Practically speaking, this hypothetical – the employee who works an hour of overtime because he spent an hour on the clock playing fantasy football – speaks to the need for management to try to minimize such personal activities in a way that does not hurt employee morale.  The time spent on such entirely personal activities is costly, particularly where it leads to unnecessary overtime at overtime rates.  Every time the employee who makes $20 per hour spends an hour engaged in such personal activities, the employer has effectively paid him or her $20 for doing so.  And if they have to work an hour of overtime because they spent an hour playing fantasy football, that costs the employer an additional $30 – time-and-a-half of the employee’s regular rate. 

In other words, the employer has just paid the employee $30 to play fantasy football.  Or to shop.  Or to check Facebook. 
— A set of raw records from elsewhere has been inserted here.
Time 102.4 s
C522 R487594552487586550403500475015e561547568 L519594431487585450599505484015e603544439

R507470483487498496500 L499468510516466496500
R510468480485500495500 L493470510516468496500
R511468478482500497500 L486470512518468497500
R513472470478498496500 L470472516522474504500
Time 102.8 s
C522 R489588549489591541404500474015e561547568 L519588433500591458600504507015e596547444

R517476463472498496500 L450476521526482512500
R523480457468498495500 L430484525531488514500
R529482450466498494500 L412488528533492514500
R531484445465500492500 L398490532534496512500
Where this really hits employers is in litigation.

We have written many times in this blog about the prevalence of wage-hour class actions and collective actions.  Many of them contend that employees were not paid for all of the time they worked.  Many claim that employees performed a few minutes of work before their shifts began, or after they ended.  They seek to be paid for an additional 10 minutes per day, or 15, or 20, or more.  And they seek statutory penalties.  And, always, attorney’s fees. 

But what if that same employee who contends he was shortchanged by 10 minutes of pay per day spent 30 minutes each day on social media, or shopping, or playing fantasy football, or exchanging personal emails?
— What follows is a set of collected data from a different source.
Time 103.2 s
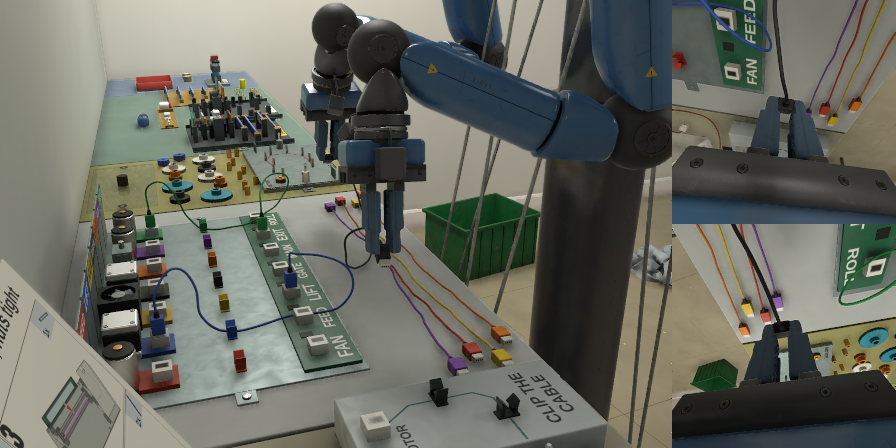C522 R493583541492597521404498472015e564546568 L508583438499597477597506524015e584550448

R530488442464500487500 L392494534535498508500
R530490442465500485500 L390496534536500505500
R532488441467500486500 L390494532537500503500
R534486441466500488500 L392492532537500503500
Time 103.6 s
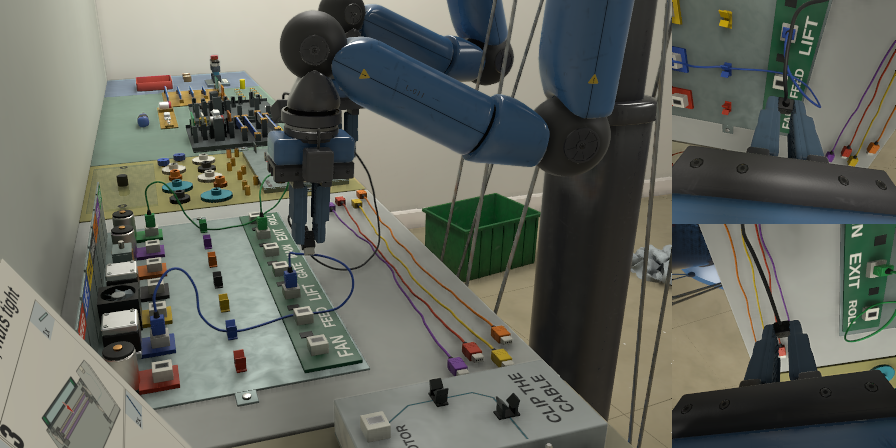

Isn’t there something so clearly wrong about an employee who has been paid for engaging in personal activities turning around and seeking additional compensation under such circumstances?

Hasn’t that employee already been overpaid

Having had the pleasure of representing a great many companies in the defense of wage-hour class actions, I am always pleasantly surprised to see that most employers take a very realistic approach to the workplace, that they understand that employees probably spend some time engaging in these activities.
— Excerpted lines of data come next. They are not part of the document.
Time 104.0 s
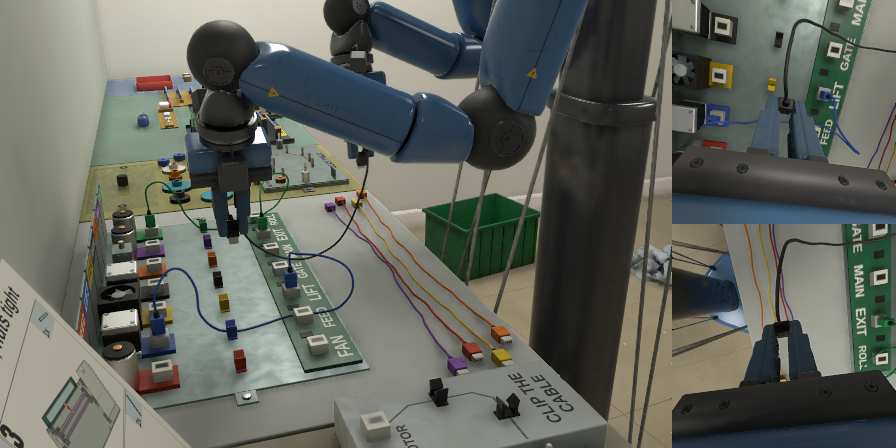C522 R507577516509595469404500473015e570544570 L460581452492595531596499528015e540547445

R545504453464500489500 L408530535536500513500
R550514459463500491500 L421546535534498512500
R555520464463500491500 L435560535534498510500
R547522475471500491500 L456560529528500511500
And I am often unpleasantly surprised to see how much time the people who sue spend in such activities, and how they believe it is their right to do so and to be paid for it – and to seek more money on top of it.

The employee who made thousands of personal telephone calls while on the clock still thinks she is entitled to more pay for a few minutes she claims she worked at the end of her shift.

The employee who regularly napped while being paid still thinks he should be paid more.

The employee who has his ugly fantasy football championship trophy on his desk forgets that his employer not only paid him for much of the time he spent earning that trophy, but had to pay him for overtime, too, because he didn’t get his work done during the business day. 

The employee who has box after box of merchandise shipped to the workplace thinks he is not only entitled to be paid for the time he spent online, but for more time.

In the litigation context, shouldn’t the time employees spend in personal activities be weighed against the additional time for which the employee is seeking recovery?

If an employee contends he or she was not paid for 6 minutes of off-the-clock work each day, but the employer can show that he or she spent 30 minutes a day engaged in personal activities, shouldn’t that employee recover nothing?

Very generally speaking, the courts haven’t weighed in on this issue yet. 

But someday, perhaps soon, they will.

And if they begin subtracting the time spent on personal activities on their smartphones or laptops from an employee’s claim the he or she was not paid for all of the time worked, they are likely going to find that many of the employees claiming they were underpaid were actually overpaid. 

That just makes sense, doesn’t it?

In this way, perhaps technology will meet its match in something that has been around for centuries – logic.